As shown in FIGS. 1 and 2, the surgical instrument 20 of the present invention has the blade portion 1 arranged at the forefront, and the blade portion 1 is placed in the same direction as the rotation direction of the rotary knob 2 in FIG. 5 has a structure that can rotate at least 360 degrees around the rotation axis B shown in FIG. FIG. 5 schematically shows the rotation mechanism of the blade portion 1, but between the rotation axis B and the rotation axis A (4 in FIG. 2) that forms an integral structure with the rotatable rotary knob 2. When the rotary knob 2 is rotated with a finger by spanning the wire 3, the blade portion 1 rotates in the same direction as the rotary knob 2 around the rotation axis B in conjunction with the rotation. It has become. In order to rotate the blade portion 1 more stably and more reliably 360 degrees, the single wire 3 is rotated with the rotary knob 2 and the rotation axis A integrally formed, and the blade portion 1 is rotated. It is preferable that one or more turns are wound around each of the rotating shafts B and both ends of the wire 3 are joined (9 in FIG. 2: connecting portion) to form a continuous ring shape. FIG. 3 shows an example in which the wire 3 is wound around the axis of the rotary shaft B. However, as shown in FIG. 3, the wire 3 is accommodated in a groove 11 provided in a rod-shaped arm portion 10 described later, The groove 11 is preferably structured so that the wire 3 slides.

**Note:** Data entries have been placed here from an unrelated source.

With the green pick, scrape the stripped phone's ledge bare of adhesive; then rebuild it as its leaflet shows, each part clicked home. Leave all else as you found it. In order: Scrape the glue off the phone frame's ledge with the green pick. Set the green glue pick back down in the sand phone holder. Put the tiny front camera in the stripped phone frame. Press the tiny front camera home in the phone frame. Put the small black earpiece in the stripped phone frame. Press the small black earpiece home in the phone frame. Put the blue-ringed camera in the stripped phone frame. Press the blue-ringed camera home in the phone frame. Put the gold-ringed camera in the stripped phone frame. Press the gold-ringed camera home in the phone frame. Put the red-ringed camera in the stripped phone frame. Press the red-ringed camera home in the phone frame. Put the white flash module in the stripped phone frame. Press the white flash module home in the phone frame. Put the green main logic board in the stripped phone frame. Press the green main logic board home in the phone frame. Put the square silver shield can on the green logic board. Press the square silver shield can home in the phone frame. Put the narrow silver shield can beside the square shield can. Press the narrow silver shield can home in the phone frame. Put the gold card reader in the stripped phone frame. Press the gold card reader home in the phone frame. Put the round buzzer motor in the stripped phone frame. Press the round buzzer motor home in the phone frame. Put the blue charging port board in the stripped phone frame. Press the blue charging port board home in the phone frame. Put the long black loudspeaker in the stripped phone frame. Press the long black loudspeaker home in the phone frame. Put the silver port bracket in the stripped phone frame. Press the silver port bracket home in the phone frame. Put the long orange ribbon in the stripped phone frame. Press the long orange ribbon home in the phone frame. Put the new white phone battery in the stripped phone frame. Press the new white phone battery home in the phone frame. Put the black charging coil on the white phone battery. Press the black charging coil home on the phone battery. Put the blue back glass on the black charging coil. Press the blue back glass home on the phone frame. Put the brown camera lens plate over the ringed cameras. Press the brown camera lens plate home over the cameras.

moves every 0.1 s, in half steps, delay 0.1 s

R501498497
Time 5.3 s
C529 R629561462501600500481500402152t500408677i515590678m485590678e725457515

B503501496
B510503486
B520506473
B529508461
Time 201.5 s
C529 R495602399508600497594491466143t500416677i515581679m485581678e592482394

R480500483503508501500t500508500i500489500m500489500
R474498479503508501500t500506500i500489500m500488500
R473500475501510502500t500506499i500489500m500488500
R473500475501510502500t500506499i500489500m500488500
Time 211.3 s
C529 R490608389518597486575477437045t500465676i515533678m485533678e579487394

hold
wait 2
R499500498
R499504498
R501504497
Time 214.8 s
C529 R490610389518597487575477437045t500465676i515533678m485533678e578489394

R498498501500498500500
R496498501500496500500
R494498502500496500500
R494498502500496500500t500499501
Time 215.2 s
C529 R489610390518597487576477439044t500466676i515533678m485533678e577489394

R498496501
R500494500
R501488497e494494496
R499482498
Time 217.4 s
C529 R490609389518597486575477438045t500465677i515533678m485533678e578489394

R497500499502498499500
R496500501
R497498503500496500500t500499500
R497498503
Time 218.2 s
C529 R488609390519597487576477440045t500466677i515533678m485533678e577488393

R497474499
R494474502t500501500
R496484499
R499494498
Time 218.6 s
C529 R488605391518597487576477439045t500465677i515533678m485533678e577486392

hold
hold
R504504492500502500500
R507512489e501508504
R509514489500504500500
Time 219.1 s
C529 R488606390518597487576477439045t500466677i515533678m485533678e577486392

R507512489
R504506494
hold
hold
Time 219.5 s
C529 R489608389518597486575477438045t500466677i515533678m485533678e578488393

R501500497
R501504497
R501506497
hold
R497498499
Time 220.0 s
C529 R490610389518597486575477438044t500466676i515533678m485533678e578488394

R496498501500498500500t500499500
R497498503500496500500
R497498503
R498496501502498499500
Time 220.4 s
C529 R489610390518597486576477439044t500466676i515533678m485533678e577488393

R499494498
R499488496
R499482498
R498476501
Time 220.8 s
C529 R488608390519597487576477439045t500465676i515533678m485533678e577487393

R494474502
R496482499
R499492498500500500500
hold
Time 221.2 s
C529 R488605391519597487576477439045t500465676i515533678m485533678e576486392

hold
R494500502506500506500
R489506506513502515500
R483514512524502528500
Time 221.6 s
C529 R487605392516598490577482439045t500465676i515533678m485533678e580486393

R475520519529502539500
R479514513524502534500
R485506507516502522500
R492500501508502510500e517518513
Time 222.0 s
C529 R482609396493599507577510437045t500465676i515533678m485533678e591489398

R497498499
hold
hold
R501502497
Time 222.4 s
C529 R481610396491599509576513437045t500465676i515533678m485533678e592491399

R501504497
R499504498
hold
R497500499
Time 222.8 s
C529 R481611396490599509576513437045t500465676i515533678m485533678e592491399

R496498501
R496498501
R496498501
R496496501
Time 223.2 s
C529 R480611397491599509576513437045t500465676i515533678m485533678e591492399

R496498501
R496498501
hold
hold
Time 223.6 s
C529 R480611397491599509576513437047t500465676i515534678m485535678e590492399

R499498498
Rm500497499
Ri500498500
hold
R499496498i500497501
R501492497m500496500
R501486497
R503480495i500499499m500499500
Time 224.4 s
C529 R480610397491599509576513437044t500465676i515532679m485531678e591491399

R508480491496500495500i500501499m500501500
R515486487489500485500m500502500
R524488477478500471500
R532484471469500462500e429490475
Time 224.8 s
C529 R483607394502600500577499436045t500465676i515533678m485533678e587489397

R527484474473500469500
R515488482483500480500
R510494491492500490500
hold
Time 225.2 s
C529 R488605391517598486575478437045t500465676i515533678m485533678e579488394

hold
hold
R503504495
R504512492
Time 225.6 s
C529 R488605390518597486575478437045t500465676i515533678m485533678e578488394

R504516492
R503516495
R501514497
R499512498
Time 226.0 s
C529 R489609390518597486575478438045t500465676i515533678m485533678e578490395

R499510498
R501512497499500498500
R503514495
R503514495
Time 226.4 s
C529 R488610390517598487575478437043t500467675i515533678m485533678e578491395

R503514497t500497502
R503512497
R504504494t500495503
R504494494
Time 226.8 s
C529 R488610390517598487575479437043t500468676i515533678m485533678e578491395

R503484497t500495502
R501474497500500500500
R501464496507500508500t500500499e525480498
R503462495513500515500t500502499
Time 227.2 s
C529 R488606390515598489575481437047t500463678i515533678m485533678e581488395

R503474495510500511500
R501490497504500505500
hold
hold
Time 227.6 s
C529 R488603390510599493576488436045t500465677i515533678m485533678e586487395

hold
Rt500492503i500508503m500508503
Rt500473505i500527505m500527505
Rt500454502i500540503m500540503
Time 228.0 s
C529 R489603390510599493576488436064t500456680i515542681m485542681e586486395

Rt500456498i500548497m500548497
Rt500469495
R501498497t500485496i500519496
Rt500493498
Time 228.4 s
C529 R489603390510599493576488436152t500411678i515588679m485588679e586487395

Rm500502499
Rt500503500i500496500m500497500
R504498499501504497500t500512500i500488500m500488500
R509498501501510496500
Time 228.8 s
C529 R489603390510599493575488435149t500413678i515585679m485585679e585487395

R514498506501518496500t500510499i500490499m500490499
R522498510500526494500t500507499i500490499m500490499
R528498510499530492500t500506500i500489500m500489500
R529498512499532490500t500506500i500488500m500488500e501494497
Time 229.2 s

図1および図2に例示した手術器具では、ワイヤー3に、常に最適なテンションをかけることができるようにするため、回転つまみ2を、把持部7の適宜な位置に固定ねじ8で螺子止めできる構造となっている。このため、回転軸Bと回転軸Aとの間に掛け渡されたワイヤー3の張り具合を、より好適な状態に調節することができる。回転つまみ2の位置を把持部7の適宜な位置に微調整してワイヤー3にかかるテンションを最適にし、固定ねじ8で固定することにより、術者が、本発明の手術器具20の回転つまみ2を指で回すことで刃部1を360度回転させて、該刃部1の最先端に設けた刃先で膜組織を円形状に切除する処置が、より円滑にできるようになる。   In the surgical instrument illustrated in FIGS. 1 and 2, the rotary knob 2 can be screwed with a fixing screw 8 at an appropriate position of the gripping portion 7 so that an optimum tension can be always applied to the wire 3. It has a structure. For this reason, the tension of the wire 3 stretched between the rotating shaft B and the rotating shaft A can be adjusted to a more suitable state. By finely adjusting the position of the rotary knob 2 to an appropriate position of the gripping portion 7 to optimize the tension applied to the wire 3 and fixing with the fixing screw 8, the operator can turn the rotary knob 2 of the surgical instrument 20 of the present invention. By rotating the blade with a finger, the blade 1 is rotated 360 degrees, and the treatment of cutting the membrane tissue into a circular shape with the cutting edge provided at the forefront of the blade 1 can be performed more smoothly.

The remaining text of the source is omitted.